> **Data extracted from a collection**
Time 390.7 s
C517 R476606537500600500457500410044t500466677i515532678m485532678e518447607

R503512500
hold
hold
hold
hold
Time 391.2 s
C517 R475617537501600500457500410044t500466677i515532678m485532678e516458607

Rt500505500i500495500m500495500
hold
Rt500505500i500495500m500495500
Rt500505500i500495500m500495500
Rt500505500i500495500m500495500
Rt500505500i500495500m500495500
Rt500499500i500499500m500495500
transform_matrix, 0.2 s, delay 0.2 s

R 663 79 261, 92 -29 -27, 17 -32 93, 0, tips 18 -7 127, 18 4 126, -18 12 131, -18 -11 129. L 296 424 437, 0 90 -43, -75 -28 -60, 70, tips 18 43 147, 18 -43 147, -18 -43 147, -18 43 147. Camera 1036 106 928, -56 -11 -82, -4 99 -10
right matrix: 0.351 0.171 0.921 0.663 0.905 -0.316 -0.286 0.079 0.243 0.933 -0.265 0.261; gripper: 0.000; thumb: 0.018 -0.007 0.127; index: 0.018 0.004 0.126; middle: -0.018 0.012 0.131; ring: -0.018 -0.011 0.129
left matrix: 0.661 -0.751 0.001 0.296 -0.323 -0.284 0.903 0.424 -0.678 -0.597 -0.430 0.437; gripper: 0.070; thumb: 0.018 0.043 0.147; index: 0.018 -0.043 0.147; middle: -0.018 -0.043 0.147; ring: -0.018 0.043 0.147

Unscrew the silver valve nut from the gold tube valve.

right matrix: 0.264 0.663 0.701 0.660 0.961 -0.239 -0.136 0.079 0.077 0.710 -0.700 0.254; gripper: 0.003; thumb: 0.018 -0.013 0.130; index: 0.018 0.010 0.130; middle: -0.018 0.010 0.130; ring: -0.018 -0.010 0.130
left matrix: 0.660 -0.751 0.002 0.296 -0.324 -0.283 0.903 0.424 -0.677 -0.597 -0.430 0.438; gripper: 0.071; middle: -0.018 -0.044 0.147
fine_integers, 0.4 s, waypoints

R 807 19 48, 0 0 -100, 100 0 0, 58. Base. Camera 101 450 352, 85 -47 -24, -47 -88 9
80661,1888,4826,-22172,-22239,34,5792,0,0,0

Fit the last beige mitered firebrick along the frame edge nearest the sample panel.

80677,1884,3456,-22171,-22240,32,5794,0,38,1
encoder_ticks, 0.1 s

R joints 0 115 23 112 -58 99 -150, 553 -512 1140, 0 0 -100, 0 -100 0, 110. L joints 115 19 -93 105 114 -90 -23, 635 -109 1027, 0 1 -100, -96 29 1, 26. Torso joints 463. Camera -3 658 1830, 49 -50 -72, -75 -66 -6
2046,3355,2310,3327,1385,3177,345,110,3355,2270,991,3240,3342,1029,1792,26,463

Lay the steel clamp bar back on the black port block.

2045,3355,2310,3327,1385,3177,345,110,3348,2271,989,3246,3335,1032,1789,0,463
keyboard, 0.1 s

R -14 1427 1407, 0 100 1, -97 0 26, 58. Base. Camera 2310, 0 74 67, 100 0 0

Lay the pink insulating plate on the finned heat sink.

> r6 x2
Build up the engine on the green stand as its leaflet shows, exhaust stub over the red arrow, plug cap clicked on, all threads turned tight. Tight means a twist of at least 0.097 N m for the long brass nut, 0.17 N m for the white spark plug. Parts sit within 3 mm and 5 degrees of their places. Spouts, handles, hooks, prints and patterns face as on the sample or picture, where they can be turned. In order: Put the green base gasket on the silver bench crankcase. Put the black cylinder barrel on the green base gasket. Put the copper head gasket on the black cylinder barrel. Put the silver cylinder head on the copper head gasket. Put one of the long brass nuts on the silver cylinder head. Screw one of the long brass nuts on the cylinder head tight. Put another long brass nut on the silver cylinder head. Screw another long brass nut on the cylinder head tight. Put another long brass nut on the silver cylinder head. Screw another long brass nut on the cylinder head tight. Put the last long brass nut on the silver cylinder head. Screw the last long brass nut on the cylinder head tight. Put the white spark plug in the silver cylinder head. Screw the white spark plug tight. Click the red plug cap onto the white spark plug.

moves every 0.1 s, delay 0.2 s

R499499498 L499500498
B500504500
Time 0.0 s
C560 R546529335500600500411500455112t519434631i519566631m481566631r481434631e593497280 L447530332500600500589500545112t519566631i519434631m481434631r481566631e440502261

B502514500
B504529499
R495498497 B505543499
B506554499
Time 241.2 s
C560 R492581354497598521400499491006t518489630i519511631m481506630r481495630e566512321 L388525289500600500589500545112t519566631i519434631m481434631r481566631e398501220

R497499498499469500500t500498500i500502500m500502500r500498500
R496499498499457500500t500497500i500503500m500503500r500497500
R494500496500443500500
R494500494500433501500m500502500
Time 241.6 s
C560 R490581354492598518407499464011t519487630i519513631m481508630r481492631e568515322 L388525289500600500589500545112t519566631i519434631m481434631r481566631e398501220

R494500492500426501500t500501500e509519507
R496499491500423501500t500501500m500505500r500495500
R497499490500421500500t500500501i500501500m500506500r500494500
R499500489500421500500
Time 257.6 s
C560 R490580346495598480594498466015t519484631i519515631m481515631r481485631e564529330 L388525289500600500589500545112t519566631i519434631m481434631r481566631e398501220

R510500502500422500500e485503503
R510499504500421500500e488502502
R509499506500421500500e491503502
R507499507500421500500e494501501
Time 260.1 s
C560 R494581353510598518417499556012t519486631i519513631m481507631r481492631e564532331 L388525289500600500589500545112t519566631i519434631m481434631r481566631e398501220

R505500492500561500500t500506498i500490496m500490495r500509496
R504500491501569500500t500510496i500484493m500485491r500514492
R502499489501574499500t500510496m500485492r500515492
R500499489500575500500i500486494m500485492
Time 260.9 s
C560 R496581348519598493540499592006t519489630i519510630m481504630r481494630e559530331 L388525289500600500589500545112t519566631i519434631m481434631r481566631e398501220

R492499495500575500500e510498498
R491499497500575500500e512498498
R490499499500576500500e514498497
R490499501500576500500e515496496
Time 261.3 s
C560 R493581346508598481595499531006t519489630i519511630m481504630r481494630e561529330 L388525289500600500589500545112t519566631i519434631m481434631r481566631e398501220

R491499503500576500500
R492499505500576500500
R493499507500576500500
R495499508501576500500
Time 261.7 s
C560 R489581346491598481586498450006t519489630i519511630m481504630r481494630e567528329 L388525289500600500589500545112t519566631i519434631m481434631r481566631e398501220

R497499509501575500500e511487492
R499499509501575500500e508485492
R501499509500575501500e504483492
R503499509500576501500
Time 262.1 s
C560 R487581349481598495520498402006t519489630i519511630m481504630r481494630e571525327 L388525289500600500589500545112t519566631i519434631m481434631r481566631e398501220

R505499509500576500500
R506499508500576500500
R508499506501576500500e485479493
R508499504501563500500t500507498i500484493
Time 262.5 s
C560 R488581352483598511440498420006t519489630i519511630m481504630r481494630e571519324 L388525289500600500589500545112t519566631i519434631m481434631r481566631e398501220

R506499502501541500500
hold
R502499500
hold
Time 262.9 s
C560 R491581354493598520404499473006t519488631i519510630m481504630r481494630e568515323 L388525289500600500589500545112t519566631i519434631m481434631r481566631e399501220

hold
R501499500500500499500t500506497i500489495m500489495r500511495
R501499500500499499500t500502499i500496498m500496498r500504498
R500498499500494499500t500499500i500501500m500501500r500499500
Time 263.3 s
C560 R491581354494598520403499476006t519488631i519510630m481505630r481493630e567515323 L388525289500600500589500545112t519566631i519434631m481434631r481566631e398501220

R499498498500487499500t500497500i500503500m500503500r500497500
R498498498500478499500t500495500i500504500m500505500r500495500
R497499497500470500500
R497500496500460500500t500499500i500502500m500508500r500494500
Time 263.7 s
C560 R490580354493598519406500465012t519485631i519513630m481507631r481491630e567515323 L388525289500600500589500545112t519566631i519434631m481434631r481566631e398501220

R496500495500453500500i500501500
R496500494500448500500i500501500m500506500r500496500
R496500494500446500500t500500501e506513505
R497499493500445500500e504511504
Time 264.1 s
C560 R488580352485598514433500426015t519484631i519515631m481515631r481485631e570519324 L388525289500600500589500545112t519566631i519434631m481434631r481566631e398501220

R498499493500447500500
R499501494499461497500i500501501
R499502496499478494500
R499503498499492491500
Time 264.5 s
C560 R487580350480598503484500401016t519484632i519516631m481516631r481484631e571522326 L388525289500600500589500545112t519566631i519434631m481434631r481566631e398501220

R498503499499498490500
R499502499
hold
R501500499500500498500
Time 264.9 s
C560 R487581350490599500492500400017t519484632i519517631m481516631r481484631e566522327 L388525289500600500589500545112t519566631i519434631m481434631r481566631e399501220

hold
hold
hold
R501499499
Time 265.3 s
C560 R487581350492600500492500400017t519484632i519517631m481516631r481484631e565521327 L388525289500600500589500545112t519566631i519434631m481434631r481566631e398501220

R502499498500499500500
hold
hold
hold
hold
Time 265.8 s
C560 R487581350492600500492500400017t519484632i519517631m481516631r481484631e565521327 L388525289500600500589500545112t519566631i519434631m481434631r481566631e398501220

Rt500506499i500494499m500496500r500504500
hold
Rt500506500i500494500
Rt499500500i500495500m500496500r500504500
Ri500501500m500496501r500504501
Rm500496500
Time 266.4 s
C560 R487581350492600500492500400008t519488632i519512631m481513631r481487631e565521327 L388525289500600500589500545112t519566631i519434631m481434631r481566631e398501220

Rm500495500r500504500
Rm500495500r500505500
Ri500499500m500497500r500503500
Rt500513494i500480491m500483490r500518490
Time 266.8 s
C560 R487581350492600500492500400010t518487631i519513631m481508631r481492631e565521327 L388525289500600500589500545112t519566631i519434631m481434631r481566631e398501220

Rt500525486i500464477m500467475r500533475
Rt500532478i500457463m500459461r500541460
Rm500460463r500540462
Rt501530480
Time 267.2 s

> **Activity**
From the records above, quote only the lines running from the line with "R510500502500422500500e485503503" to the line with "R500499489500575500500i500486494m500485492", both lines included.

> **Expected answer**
R510500502500422500500e485503503
R510499504500421500500e488502502
R509499506500421500500e491503502
R507499507500421500500e494501501
Time 260.1 s
C560 R494581353510598518417499556012t519486631i519513631m481507631r481492631e564532331 L388525289500600500589500545112t519566631i519434631m481434631r481566631e398501220

R505500492500561500500t500506498i500490496m500490495r500509496
R504500491501569500500t500510496i500484493m500485491r500514492
R502499489501574499500t500510496m500485492r500515492
R500499489500575500500i500486494m500485492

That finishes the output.